The Takata airbag that just keeps growing and growing, has more than doubled in scope with the inclusion of another 35-40 million inflators, although it does not spell out how many vehicles are added to the list, since the inflators are present in both front airbags.
The U.S. National Highway Traffic Safety Administration (NHTSA) announced the expansion and acceleration of the recall, adding to the already 28.8 million inflators previously recalled, on the confirmation that the root cause of the problem is the inflator’s propensity to rupture when compromised by moisture. If the inflator ruptures, metal shards are sprayed into the cabin with the deployment of the airbag. The problem is linked to 10 deaths and more than 100 injuries in the US alone.
“Today’s action is a significant step in the U.S. Department of Transportation’s aggressive oversight of Takata on behalf of drivers and passengers across America,” said Transportation Secretary Anthony Foxx. “The acceleration of this recall is based on scientific evidence and will protect all Americans from air bag inflators that may become unsafe.”
Under the expansion, all Takata inflators with ammonium nitrate propellant are to be replaced unless they include an chemical drying agent (desiccant) to counteract the moisture variable. The problem is compounded by time, age and environmental impact to degrade the inflator chemical and cause it to burn too quickly and rupture the inflator capsule. The desiccant absorbs moisture that may be present in the inflator and stops the degradation of the propellant. None of the incidents have been attributed to a desiccated inflator module, though Takata may still have to replace those modules if the company fails to provide proof they are indeed safe.
NHTSA has issued an Amended Consent Order to Takata ordering the company to make a series of safety defect decisions to support vehicle manufacturers’ recall campaigns, with compliance between now and December 2019.
The five recall phases over that time period are prioritized according to risk — the age of the inflators, exposure to high humidity and fluctuation of high temperatures, all of which are shown to accelerate the degradation of the propellant.
“The science clearly shows that these inflators become unsafe over time, faster when exposed to humidity and variations of temperature,” said NHTSA Administrator Mark Rosekind. “This recall schedule ensures the inflators will be recalled and replaced before they become dangerous, giving vehicle owners sufficient time to have them replaced before they pose a danger to vehicle occupants. NHTSA will continue to evaluate all available research and will act quickly to protect safety.”
Although NHTSA has finally made a decision to recall all Takata inflators, it points out that the recall is already well under way, having consulted with three independent investigations in order to decisively determine the root cause of the inflator ruptures.
“NHTSA’s aggressive actions in 2015 means this recall is already a year ahead of where it would have been if the agency had waited for this research,” said NHTSA Administrator Mark Rosekind. “As a result, all of the most dangerous inflators responsible for the deaths and injuries are already under recall.”
The Coordinated Remedy Order ensures that new inflators are made available to vehicles deemed most at risk, according to the list of factors above.

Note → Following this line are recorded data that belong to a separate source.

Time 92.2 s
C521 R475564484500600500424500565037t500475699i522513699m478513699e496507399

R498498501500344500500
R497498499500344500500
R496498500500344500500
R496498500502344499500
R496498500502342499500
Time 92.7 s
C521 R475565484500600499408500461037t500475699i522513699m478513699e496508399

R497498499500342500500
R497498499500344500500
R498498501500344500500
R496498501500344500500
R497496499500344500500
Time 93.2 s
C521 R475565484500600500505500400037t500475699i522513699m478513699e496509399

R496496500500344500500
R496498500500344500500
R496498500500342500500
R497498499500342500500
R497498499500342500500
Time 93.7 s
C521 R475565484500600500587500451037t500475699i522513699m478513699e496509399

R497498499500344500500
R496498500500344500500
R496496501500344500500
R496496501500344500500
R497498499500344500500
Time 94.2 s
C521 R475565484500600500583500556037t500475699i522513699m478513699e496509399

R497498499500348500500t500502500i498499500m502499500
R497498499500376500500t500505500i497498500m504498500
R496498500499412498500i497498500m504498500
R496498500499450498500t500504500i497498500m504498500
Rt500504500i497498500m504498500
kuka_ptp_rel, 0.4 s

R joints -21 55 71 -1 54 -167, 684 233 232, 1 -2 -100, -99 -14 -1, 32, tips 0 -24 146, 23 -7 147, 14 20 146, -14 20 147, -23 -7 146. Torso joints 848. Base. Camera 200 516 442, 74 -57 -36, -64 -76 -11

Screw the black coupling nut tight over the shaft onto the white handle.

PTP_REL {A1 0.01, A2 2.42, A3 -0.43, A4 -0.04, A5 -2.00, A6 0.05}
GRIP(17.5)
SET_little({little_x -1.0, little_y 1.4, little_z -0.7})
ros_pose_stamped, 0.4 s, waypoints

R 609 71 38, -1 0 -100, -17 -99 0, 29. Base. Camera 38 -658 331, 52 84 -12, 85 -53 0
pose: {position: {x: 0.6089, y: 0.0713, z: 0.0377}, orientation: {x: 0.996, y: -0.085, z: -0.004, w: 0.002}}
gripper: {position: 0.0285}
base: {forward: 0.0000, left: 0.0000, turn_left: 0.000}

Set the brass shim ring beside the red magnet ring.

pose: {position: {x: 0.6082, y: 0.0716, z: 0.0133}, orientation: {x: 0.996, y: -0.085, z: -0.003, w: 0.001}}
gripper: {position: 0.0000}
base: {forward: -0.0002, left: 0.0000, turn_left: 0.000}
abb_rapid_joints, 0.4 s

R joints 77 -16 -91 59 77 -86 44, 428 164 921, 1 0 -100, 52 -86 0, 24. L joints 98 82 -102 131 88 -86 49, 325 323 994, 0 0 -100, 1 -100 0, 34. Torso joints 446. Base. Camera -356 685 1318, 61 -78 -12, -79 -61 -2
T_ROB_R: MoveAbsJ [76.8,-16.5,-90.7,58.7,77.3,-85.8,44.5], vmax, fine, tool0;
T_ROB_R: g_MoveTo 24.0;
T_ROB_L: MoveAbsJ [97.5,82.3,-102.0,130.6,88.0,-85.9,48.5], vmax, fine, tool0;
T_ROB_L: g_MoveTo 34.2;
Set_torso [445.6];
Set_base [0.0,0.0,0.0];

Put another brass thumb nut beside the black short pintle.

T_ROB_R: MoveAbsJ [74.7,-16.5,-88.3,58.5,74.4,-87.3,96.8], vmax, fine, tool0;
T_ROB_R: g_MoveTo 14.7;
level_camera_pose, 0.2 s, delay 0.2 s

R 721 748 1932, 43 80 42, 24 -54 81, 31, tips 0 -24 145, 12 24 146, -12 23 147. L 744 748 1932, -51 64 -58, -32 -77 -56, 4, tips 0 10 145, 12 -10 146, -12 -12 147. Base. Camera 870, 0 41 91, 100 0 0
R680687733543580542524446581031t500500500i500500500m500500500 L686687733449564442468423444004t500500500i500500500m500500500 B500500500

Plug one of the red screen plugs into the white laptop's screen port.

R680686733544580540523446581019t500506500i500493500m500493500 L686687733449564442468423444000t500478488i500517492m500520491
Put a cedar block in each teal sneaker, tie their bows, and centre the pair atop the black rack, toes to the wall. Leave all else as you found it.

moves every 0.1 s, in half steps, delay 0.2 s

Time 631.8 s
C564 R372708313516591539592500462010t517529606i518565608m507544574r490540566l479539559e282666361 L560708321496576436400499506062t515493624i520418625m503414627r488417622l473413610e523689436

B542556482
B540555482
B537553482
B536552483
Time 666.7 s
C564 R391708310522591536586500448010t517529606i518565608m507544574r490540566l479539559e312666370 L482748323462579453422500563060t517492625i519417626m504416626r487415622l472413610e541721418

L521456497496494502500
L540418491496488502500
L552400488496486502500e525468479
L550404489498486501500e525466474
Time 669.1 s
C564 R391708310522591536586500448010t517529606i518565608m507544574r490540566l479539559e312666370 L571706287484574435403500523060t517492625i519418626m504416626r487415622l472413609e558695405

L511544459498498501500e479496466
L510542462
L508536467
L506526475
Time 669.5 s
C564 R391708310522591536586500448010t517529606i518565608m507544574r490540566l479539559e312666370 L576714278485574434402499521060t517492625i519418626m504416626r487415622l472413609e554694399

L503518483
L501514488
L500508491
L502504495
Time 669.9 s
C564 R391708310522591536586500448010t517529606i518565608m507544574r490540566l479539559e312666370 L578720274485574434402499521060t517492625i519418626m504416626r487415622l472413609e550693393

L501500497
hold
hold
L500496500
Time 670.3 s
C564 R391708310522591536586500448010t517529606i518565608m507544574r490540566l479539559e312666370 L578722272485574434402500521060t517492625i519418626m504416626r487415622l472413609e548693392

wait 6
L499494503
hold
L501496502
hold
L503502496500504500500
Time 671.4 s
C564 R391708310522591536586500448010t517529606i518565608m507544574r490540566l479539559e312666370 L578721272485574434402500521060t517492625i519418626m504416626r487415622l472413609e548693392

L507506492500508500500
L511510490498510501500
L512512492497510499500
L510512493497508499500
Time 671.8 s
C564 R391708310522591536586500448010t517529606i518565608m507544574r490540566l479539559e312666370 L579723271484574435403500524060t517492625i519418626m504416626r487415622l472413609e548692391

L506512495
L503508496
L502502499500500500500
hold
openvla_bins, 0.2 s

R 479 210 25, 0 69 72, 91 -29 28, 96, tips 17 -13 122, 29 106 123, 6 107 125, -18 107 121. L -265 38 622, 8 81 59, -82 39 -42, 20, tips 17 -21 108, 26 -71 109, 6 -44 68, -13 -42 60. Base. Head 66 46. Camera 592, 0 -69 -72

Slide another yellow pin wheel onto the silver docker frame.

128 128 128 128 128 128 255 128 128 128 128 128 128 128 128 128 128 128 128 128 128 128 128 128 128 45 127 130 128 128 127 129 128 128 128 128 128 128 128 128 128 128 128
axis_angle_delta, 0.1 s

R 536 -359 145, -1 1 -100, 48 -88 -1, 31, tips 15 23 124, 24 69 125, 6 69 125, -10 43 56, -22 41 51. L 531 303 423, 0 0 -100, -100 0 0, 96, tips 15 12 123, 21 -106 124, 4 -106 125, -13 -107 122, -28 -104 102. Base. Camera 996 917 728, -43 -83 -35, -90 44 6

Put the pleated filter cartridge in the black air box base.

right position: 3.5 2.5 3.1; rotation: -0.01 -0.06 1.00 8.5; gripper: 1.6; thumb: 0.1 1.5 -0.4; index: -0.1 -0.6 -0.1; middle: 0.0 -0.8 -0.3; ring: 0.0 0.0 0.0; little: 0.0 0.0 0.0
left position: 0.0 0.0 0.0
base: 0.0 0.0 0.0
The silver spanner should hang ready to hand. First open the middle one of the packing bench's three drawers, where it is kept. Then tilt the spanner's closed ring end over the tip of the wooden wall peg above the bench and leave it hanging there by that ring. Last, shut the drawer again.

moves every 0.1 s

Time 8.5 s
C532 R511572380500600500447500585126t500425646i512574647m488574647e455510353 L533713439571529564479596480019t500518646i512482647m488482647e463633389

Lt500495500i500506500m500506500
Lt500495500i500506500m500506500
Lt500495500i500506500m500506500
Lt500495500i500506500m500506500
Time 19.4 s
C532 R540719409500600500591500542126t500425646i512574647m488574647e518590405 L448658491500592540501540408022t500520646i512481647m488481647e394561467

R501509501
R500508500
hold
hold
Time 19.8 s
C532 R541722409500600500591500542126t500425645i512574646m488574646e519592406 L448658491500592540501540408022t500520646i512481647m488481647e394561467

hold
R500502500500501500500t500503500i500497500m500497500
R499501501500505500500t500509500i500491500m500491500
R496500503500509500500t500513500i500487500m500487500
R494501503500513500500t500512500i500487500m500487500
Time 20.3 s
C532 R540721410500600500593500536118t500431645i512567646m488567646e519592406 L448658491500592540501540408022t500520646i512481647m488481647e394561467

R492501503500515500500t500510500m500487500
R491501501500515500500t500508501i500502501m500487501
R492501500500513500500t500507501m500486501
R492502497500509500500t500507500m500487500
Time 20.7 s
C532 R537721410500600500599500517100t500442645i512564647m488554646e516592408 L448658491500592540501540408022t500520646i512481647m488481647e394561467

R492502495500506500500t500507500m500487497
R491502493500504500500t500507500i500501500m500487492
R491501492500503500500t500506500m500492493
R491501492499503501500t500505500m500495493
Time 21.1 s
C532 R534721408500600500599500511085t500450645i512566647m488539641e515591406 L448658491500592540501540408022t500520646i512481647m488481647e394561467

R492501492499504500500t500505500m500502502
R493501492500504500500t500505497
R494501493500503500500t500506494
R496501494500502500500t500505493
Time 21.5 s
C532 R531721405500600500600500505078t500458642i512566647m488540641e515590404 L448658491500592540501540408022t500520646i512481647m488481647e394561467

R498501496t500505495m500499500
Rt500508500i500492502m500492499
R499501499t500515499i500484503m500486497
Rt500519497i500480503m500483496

An updated vehicle prioritization list is due for release in summer 2016, providing manufacturers with a schedule for procuring replacement modules and conducting repairs.
“Everyone plays a role in making sure that this recall is completed quickly and safely, including manufacturers, suppliers and vehicle owners themselves,” concluded Rosekind. “People who receive notification that there is a remedy available for their vehicle should act immediately to have their inflator fixed. All vehicle owners should regularly check SaferCar.gov for information about any open safety recall on their vehicle and what they can do to have it fixed free of charge.”
Vehicle owners can check if their vehicles are affected by the recall at icsw.nhtsa.gov/safercar/rs/takata/takatalist.html and clicking on the make of their vehicle, which will then expand to show the model and model years of affected vehicles.
NHTSA has also appointed an Independent Monitor to assess, track and report Takata’s compliance with the Consent Order and to oversee the Coordinated Remedy Program.
In November 2015, the company was slapped with a $200 million civil penalty for its refusal to acknowledge the problem and not disclosing information pertinent to the investigation. $70 million was due immediately and the remainder would be collected if Takata did not meet its commitments or if additional violations were discovered.